Uses the shunting yard algorithm to parse boolean queries. Uses union, intersection and difference to evaluate boolean operators. The processing of NOT terms is delayed until the very end where the NOT operator is only really evaluated if the final result is a NOT term. This significantly reduces the number of expensive operations involving the universal set.
a AND NOT b --> a - b
a OR NOT b --> NOT (b - a)
NOT a AND/OR NOT b --> NOT (a OR/AND b) - De Morgan's
Since the shunting yard algorithm groups operators in terms of precendence, in this case OR evaluates after AND, optimizing these chains of operators can be done sequentially and if they reach a certain length threshold. The terms associated with an operator are then reordered based on simplification rules and heuristics to bound the running time. In this section, the size of a term refers to the term's document frequency or the size of its posting list.
This optimization isn't really that effective as the nature of the intersection operation coupled with skip pointers already does a pretty decent job in keeping the runtime short. If anything, the number of extra operations in this function would most probably be detrimental for all queries other than extreme edge cases where the largest terms are set to be evaluated first. Thus, the relatively high activation threshold.

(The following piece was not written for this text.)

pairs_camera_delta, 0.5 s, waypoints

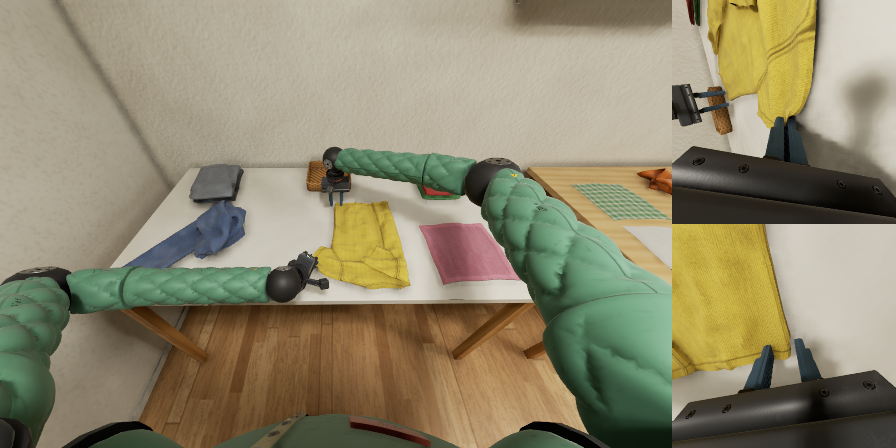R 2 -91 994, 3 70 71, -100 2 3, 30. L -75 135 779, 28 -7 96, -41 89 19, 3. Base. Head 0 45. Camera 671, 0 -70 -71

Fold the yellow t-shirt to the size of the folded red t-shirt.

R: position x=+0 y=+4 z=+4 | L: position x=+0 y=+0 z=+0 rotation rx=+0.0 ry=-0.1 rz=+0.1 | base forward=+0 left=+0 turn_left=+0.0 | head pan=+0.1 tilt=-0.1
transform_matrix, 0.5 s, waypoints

NOT operators will be placed on top of the stack in no particular order as they result in a NOT (a + b) term that cannot be optimized. The normal terms will be placed at the bottom with the smallest term at the top to be evaluated first since a AND NOT b will result in a subtraction a - b. This ordering will maximise 'b' while keeping the initial 'a' as small as possible to ensure the smallest possible bound for the subsequent AND operations.
Stack: BOTTOM | all other normal terms, smallest normal term, NOT, NOT, NOT | TOP
This optimization is highly effective, at least theorectically, as again I've never really tested any of this. It is, however, only effective given that there is at least one NOT term present. So this condition, along with the standard query length check, is used to activate the function.
In this operation, all we need to do is to put a NOT term on top of the stack or, in the case of multiple NOT terms, the smallest NOT term (from De Morgan's these become AND operators). Since a OR NOT b === NOT (b - a), a single NOT term is enough cause a cascading effect and transform a series of relatively slow union operations into a series of much more efficient difference operations which also use skip pointers.
Stack: BOTTOM | literally anything, SMALLEST NOT | TOP
CAUTION: All of this is conjecture and is not based on any maths, theory or real-world testing.